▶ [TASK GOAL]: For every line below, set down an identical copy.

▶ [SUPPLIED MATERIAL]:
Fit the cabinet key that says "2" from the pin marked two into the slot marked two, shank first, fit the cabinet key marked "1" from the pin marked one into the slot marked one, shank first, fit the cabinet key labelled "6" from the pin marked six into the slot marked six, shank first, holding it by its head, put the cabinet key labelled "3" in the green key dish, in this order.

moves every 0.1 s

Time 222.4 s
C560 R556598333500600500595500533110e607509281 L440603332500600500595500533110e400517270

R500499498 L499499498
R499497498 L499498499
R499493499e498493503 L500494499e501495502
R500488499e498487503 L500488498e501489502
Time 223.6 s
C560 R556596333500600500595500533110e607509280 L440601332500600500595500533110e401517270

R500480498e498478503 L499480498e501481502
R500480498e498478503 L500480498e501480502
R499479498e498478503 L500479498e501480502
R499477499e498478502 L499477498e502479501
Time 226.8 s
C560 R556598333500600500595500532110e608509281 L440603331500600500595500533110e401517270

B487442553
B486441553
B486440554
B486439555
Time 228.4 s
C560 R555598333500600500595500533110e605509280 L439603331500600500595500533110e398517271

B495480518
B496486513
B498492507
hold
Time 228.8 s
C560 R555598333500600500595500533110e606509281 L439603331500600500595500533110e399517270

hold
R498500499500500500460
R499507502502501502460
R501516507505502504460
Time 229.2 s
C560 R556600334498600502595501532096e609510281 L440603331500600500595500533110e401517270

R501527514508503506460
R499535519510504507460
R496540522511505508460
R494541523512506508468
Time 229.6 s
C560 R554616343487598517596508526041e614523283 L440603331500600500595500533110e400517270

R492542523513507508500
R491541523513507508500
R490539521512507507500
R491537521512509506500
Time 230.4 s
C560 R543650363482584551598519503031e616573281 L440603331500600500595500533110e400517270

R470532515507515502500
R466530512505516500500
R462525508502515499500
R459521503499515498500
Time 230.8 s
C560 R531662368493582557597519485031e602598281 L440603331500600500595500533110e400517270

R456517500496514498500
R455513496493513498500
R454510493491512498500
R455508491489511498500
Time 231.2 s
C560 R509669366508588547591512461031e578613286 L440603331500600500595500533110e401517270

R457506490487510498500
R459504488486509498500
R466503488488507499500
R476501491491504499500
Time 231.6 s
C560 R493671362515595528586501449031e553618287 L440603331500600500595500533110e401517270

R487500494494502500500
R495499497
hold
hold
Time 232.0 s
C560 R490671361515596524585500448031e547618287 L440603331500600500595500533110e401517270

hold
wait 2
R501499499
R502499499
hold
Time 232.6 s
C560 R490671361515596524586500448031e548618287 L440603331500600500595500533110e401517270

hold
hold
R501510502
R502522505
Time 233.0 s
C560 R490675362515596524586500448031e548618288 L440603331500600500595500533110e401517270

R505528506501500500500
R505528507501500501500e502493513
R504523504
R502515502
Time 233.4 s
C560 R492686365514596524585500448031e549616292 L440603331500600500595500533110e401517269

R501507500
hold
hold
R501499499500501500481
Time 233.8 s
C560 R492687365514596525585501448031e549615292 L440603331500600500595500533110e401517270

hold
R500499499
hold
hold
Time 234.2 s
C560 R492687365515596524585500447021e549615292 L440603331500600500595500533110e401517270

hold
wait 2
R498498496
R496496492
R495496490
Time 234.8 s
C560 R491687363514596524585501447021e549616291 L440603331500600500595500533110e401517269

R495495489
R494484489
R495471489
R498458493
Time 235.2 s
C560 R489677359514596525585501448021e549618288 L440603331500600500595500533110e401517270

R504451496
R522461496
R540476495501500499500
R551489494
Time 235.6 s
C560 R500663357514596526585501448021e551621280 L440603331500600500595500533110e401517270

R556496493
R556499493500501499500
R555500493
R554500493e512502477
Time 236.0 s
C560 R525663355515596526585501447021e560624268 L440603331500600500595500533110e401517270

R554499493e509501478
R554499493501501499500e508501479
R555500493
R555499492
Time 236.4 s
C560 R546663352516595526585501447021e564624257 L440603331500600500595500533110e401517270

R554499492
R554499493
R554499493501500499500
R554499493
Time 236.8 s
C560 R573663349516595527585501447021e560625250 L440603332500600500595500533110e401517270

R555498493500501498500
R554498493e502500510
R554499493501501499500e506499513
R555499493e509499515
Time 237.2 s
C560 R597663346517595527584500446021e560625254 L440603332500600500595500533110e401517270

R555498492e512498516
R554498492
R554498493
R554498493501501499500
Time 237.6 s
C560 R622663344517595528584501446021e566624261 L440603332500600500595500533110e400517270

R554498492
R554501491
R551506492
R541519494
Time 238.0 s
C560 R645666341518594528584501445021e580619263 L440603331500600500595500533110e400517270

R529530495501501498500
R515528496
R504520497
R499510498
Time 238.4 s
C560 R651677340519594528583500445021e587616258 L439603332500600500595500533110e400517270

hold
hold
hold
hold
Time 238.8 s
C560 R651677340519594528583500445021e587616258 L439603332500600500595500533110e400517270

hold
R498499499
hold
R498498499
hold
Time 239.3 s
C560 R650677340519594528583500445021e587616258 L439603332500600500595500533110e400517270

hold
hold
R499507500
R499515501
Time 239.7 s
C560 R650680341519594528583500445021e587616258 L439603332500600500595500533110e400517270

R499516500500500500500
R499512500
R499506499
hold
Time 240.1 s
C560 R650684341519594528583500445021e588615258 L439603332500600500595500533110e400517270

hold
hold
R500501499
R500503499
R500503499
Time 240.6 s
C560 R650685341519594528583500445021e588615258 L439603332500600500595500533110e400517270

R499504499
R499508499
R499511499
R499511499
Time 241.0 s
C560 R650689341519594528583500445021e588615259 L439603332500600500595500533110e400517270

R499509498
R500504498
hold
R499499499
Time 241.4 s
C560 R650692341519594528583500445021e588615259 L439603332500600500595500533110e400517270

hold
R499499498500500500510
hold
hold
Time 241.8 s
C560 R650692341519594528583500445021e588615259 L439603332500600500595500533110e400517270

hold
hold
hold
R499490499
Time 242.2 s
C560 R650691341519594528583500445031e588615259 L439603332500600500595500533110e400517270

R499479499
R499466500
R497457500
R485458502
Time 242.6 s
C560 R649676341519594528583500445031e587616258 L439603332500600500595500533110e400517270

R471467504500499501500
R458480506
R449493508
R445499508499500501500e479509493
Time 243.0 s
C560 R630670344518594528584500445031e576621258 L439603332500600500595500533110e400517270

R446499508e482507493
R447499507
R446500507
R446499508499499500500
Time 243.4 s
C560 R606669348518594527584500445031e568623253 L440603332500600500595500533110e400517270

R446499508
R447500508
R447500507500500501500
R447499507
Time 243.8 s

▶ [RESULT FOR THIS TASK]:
Fit the cabinet key that says "2" from the pin marked two into the slot marked two, shank first, fit the cabinet key marked "1" from the pin marked one into the slot marked one, shank first, fit the cabinet key labelled "6" from the pin marked six into the slot marked six, shank first, holding it by its head, put the cabinet key labelled "3" in the green key dish, in this order.

moves every 0.1 s

Time 222.4 s
C560 R556598333500600500595500533110e607509281 L440603332500600500595500533110e400517270

R500499498 L499499498
R499497498 L499498499
R499493499e498493503 L500494499e501495502
R500488499e498487503 L500488498e501489502
Time 223.6 s
C560 R556596333500600500595500533110e607509280 L440601332500600500595500533110e401517270

R500480498e498478503 L499480498e501481502
R500480498e498478503 L500480498e501480502
R499479498e498478503 L500479498e501480502
R499477499e498478502 L499477498e502479501
Time 226.8 s
C560 R556598333500600500595500532110e608509281 L440603331500600500595500533110e401517270

B487442553
B486441553
B486440554
B486439555
Time 228.4 s
C560 R555598333500600500595500533110e605509280 L439603331500600500595500533110e398517271

B495480518
B496486513
B498492507
hold
Time 228.8 s
C560 R555598333500600500595500533110e606509281 L439603331500600500595500533110e399517270

hold
R498500499500500500460
R499507502502501502460
R501516507505502504460
Time 229.2 s
C560 R556600334498600502595501532096e609510281 L440603331500600500595500533110e401517270

R501527514508503506460
R499535519510504507460
R496540522511505508460
R494541523512506508468
Time 229.6 s
C560 R554616343487598517596508526041e614523283 L440603331500600500595500533110e400517270

R492542523513507508500
R491541523513507508500
R490539521512507507500
R491537521512509506500
Time 230.4 s
C560 R543650363482584551598519503031e616573281 L440603331500600500595500533110e400517270

R470532515507515502500
R466530512505516500500
R462525508502515499500
R459521503499515498500
Time 230.8 s
C560 R531662368493582557597519485031e602598281 L440603331500600500595500533110e400517270

R456517500496514498500
R455513496493513498500
R454510493491512498500
R455508491489511498500
Time 231.2 s
C560 R509669366508588547591512461031e578613286 L440603331500600500595500533110e401517270

R457506490487510498500
R459504488486509498500
R466503488488507499500
R476501491491504499500
Time 231.6 s
C560 R493671362515595528586501449031e553618287 L440603331500600500595500533110e401517270

R487500494494502500500
R495499497
hold
hold
Time 232.0 s
C560 R490671361515596524585500448031e547618287 L440603331500600500595500533110e401517270

hold
wait 2
R501499499
R502499499
hold
Time 232.6 s
C560 R490671361515596524586500448031e548618287 L440603331500600500595500533110e401517270

hold
hold
R501510502
R502522505
Time 233.0 s
C560 R490675362515596524586500448031e548618288 L440603331500600500595500533110e401517270

R505528506501500500500
R505528507501500501500e502493513
R504523504
R502515502
Time 233.4 s
C560 R492686365514596524585500448031e549616292 L440603331500600500595500533110e401517269

R501507500
hold
hold
R501499499500501500481
Time 233.8 s
C560 R492687365514596525585501448031e549615292 L440603331500600500595500533110e401517270

hold
R500499499
hold
hold
Time 234.2 s
C560 R492687365515596524585500447021e549615292 L440603331500600500595500533110e401517270

hold
wait 2
R498498496
R496496492
R495496490
Time 234.8 s
C560 R491687363514596524585501447021e549616291 L440603331500600500595500533110e401517269

R495495489
R494484489
R495471489
R498458493
Time 235.2 s
C560 R489677359514596525585501448021e549618288 L440603331500600500595500533110e401517270

R504451496
R522461496
R540476495501500499500
R551489494
Time 235.6 s
C560 R500663357514596526585501448021e551621280 L440603331500600500595500533110e401517270

R556496493
R556499493500501499500
R555500493
R554500493e512502477
Time 236.0 s
C560 R525663355515596526585501447021e560624268 L440603331500600500595500533110e401517270

R554499493e509501478
R554499493501501499500e508501479
R555500493
R555499492
Time 236.4 s
C560 R546663352516595526585501447021e564624257 L440603331500600500595500533110e401517270

R554499492
R554499493
R554499493501500499500
R554499493
Time 236.8 s
C560 R573663349516595527585501447021e560625250 L440603332500600500595500533110e401517270

R555498493500501498500
R554498493e502500510
R554499493501501499500e506499513
R555499493e509499515
Time 237.2 s
C560 R597663346517595527584500446021e560625254 L440603332500600500595500533110e401517270

R555498492e512498516
R554498492
R554498493
R554498493501501499500
Time 237.6 s
C560 R622663344517595528584501446021e566624261 L440603332500600500595500533110e400517270

R554498492
R554501491
R551506492
R541519494
Time 238.0 s
C560 R645666341518594528584501445021e580619263 L440603331500600500595500533110e400517270

R529530495501501498500
R515528496
R504520497
R499510498
Time 238.4 s
C560 R651677340519594528583500445021e587616258 L439603332500600500595500533110e400517270

hold
hold
hold
hold
Time 238.8 s
C560 R651677340519594528583500445021e587616258 L439603332500600500595500533110e400517270

hold
R498499499
hold
R498498499
hold
Time 239.3 s
C560 R650677340519594528583500445021e587616258 L439603332500600500595500533110e400517270

hold
hold
R499507500
R499515501
Time 239.7 s
C560 R650680341519594528583500445021e587616258 L439603332500600500595500533110e400517270

R499516500500500500500
R499512500
R499506499
hold
Time 240.1 s
C560 R650684341519594528583500445021e588615258 L439603332500600500595500533110e400517270

hold
hold
R500501499
R500503499
R500503499
Time 240.6 s
C560 R650685341519594528583500445021e588615258 L439603332500600500595500533110e400517270

R499504499
R499508499
R499511499
R499511499
Time 241.0 s
C560 R650689341519594528583500445021e588615259 L439603332500600500595500533110e400517270

R499509498
R500504498
hold
R499499499
Time 241.4 s
C560 R650692341519594528583500445021e588615259 L439603332500600500595500533110e400517270

hold
R499499498500500500510
hold
hold
Time 241.8 s
C560 R650692341519594528583500445021e588615259 L439603332500600500595500533110e400517270

hold
hold
hold
R499490499
Time 242.2 s
C560 R650691341519594528583500445031e588615259 L439603332500600500595500533110e400517270

R499479499
R499466500
R497457500
R485458502
Time 242.6 s
C560 R649676341519594528583500445031e587616258 L439603332500600500595500533110e400517270

R471467504500499501500
R458480506
R449493508
R445499508499500501500e479509493
Time 243.0 s
C560 R630670344518594528584500445031e576621258 L439603332500600500595500533110e400517270

R446499508e482507493
R447499507
R446500507
R446499508499499500500
Time 243.4 s
C560 R606669348518594527584500445031e568623253 L440603332500600500595500533110e400517270

R446499508
R447500508
R447500507500500501500
R447499507
Time 243.8 s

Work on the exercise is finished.